Before searchers and investigators can get their hands on the wreckage and the black box, they have to locate the plane first – and this is where the Underwater Locator Beacons (UBL) come in.

Unofficially known as pingers, this small device sends out a steady ping, about one ping per second, which helps to locate a lost aircraft. One pinger is attached to the CVR, while another is attached to the FDR.

Once the pinger comes in contact with water, it emits an ultrasonic pulse of 37.5 kHz at an interval of once per second – which is inaudible to the human ear. Locating the pingers for Flight 370 also forms a major part of the search, as the pingers only have a battery life of about 30 days – after which it is lost forever.

The UBL acts like sonar, which is picked up and tracked using specialized technology. But one aspect of finding the UBLs for Flight 370 that is hindering the search, are their range. A 37.5kHz pinger can only be detectable 4-5km from the surface in good conditions, while a 37.5kHz transponder pinger has a range of 6-7km in good conditions.

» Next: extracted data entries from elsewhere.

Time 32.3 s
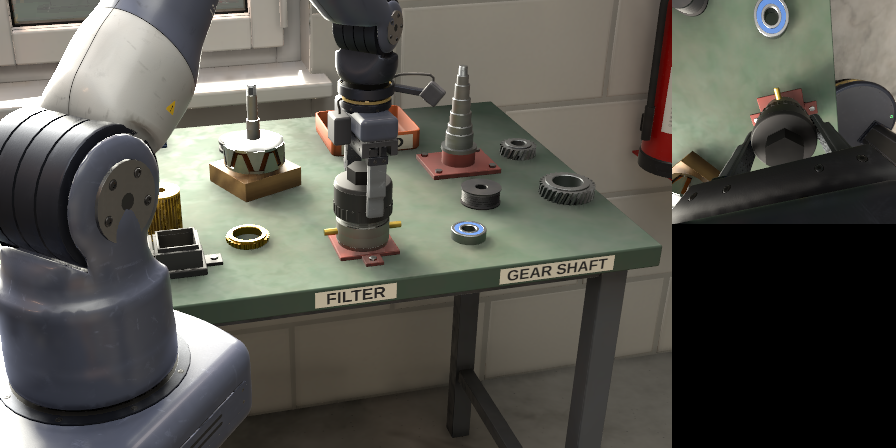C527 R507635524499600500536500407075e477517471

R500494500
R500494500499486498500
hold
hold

According to a CNN report- “To detect the signals, searchers drag hydrophones behind boats, drop them from ships or planes, or use specially equipped submersibles. Under favorable sea conditions, the pingers can be heard 2 nautical miles away. But high seas, background noise, wreckage or silt can all make pingers harder to detect.”

As the battery runs out, the pings fade in volume, and eventually will emit no ping at all. So for Malaysia Airlines and the many nations involved in the search, it truly is a race against time.